Les musiciens Etienne Ngbozo (lamellophone sanzi) et Arone Singa (hochets soko), République centrafricaine, pays Gbaya, Ndongué Photographie de Vincent Dehoux (1977)
Rituels, résistances et réinventions
L’exposition s’ouvre comme une partition vibrante, où l’on entend autant les instruments que leurs silences passés, leurs stigmates de colonisation, leurs cicatrices de vitrine. Le son y est rituel, bien sûr, mais aussi politique. Il a survécu aux traversées, aux censures, aux archives poussiéreuses. Il circule, se transforme, revient. Il dit les exils, les résistances, les sororités sonores et les dialogues impossibles. Il pose cette question : que peut un monde qui écoute, vraiment ?

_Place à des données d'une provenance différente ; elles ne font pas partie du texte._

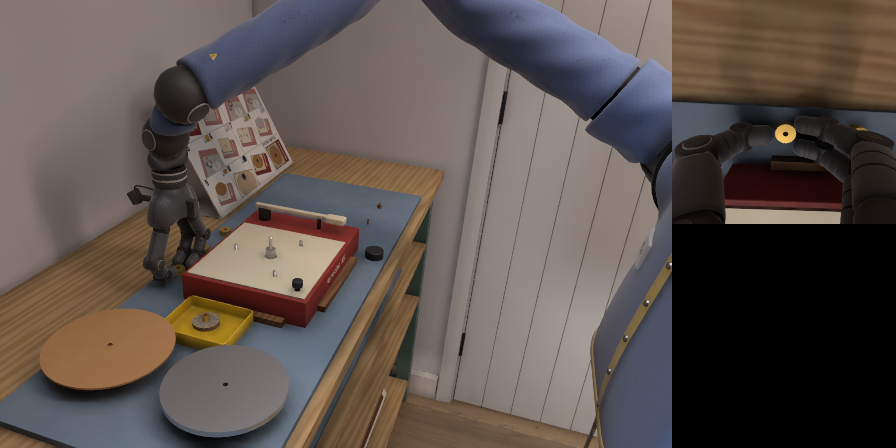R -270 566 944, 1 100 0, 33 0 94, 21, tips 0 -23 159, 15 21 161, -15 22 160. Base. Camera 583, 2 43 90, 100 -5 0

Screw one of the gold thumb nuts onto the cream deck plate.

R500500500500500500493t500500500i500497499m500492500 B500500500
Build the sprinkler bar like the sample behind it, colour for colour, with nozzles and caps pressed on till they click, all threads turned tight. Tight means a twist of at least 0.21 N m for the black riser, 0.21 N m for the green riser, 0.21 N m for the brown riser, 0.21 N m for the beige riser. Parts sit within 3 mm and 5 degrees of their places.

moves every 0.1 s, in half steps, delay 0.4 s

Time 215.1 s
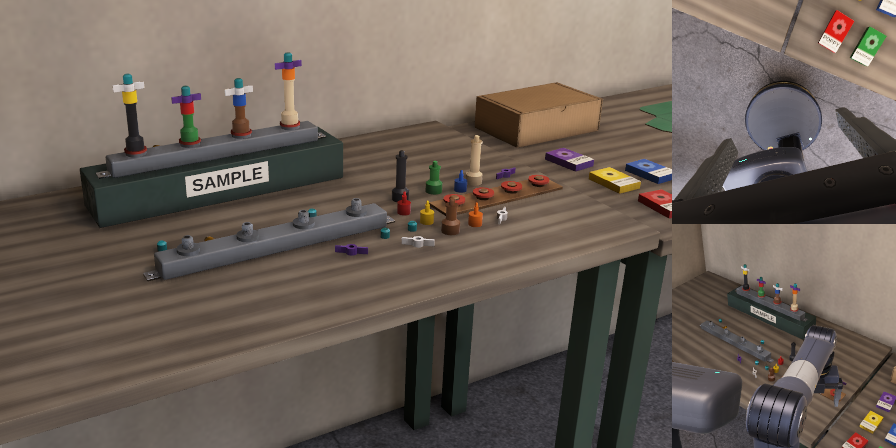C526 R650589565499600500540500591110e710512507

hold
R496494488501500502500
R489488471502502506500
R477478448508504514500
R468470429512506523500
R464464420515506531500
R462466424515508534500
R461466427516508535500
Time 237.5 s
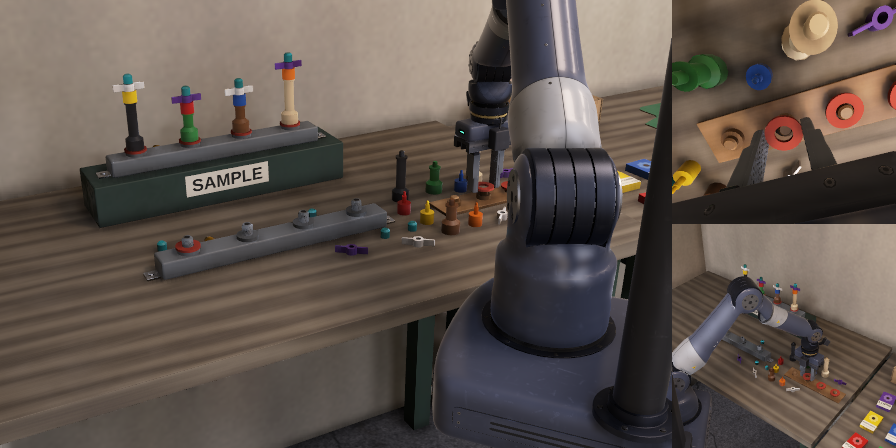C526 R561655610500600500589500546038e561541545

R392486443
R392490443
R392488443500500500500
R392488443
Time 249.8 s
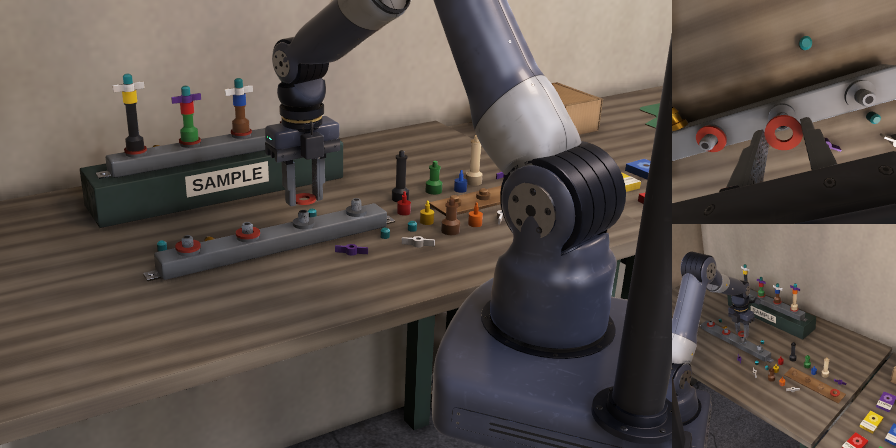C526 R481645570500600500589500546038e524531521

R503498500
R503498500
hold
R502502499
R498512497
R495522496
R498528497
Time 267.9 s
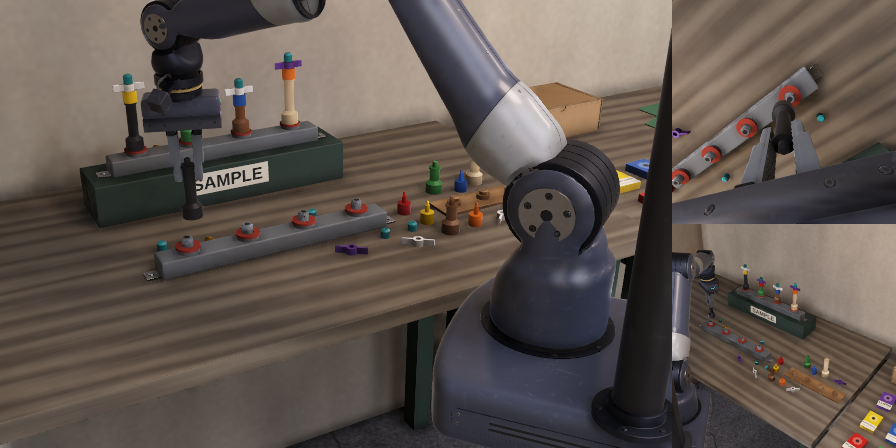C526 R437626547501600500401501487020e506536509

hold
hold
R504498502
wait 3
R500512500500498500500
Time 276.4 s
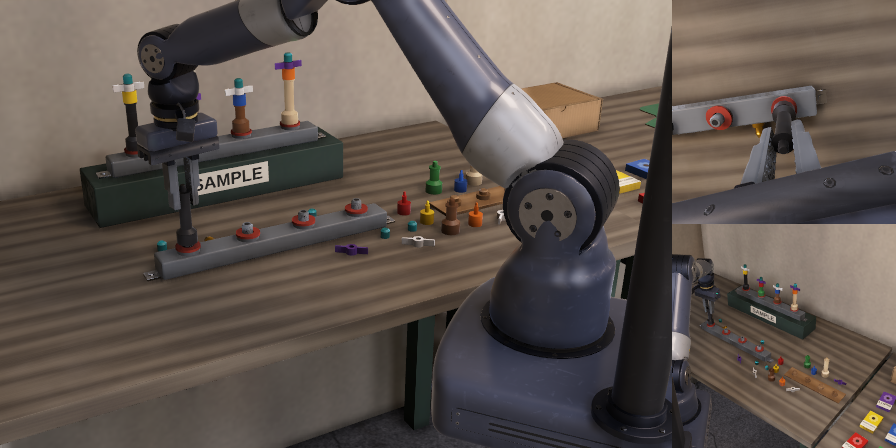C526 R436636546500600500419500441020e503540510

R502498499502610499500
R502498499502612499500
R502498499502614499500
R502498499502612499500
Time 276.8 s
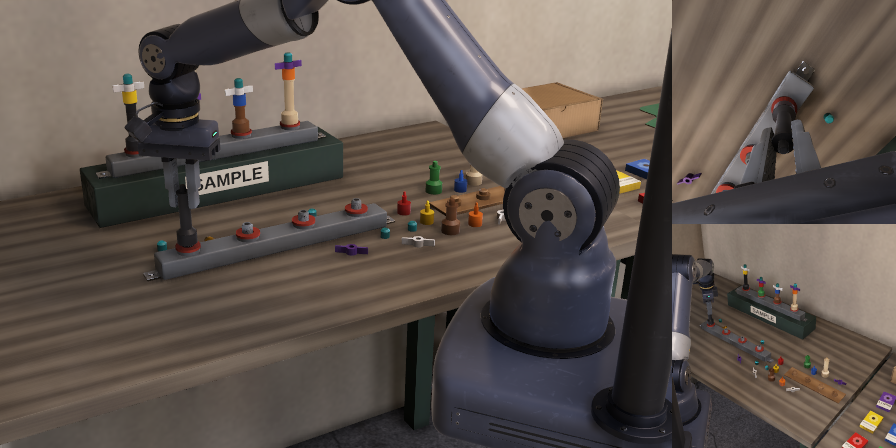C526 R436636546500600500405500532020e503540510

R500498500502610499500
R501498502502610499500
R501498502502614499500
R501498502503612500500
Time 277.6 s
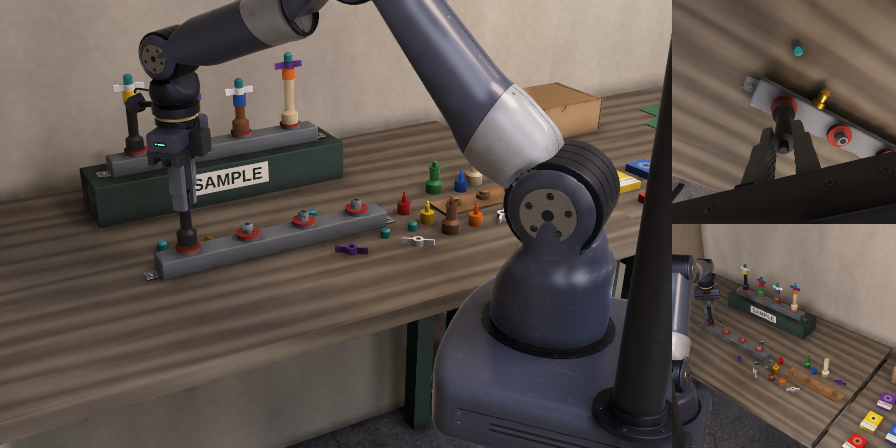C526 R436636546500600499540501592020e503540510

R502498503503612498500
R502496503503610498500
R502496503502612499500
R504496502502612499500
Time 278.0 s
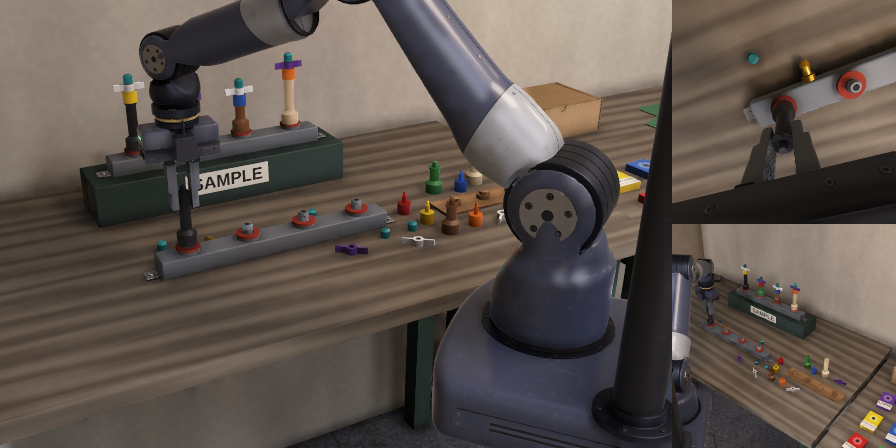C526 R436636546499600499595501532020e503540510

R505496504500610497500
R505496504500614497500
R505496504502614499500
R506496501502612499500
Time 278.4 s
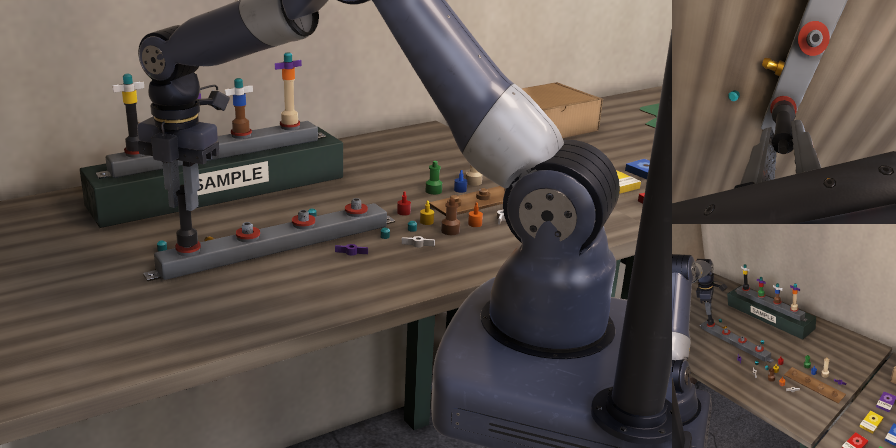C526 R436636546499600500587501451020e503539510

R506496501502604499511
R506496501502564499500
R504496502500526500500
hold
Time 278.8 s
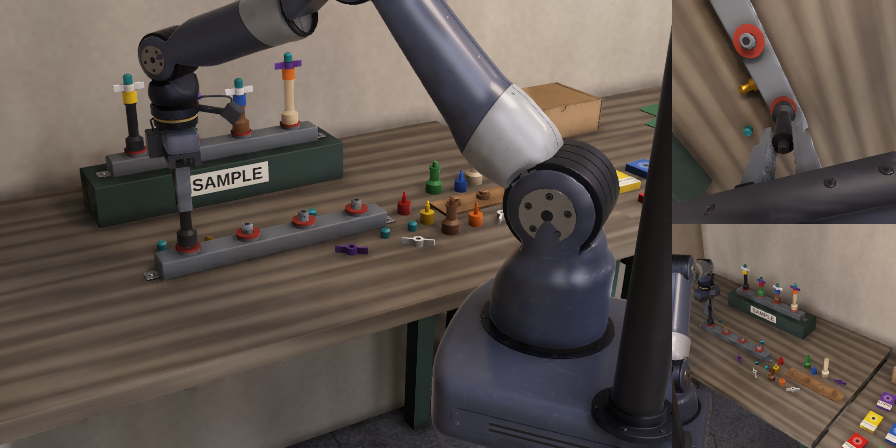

Ainsi, Afrosonica déconstruit les hiérarchies entre tradition et modernité. Ici, les danses masquées dialoguent avec le spoken word, les lithophones préhistoriques croisent les nappes électroniques de Midori Takada qui fait dialoguer des hochets anciens avec un synthé contemporain : un hommage sensible au vivant et au réenchantement. Tarek Atoui, artiste libanais, compose des installations immersives où le son devient matière physique. Sonia Boyce, pionnière britannique, réinvente les archives vocales noires par la performance. Mo Laudi, co-commissaire de l’expo, croise les beats des townships et la philosophie panafricaine dans une esthétique globale. DJ Lynnée Denise, DJ-chercheuse, active la mémoire diasporique à coups de mix narratif. KMRU, figure de la scène ambient kenyane, invite à une écoute lente du monde. Elsa M’Bala, Camerounaise et sorcière numérique, transforme la voix en rituel connecté. Tous ses créateurs venant d’Afrique, de ses diasporas et d’ailleurs composent, décomposent, samplent, invoquent. Ils parlent à l’oreille, au cœur et parfois à l’invisible. Ils travaillent la mémoire comme on mixe un morceau : en couches, en textures, en émotions. Chacun apporte sa vibration, son héritage, son futur. Ils rendent au son sa densité politique, son pouvoir chamanique, sa force de lien.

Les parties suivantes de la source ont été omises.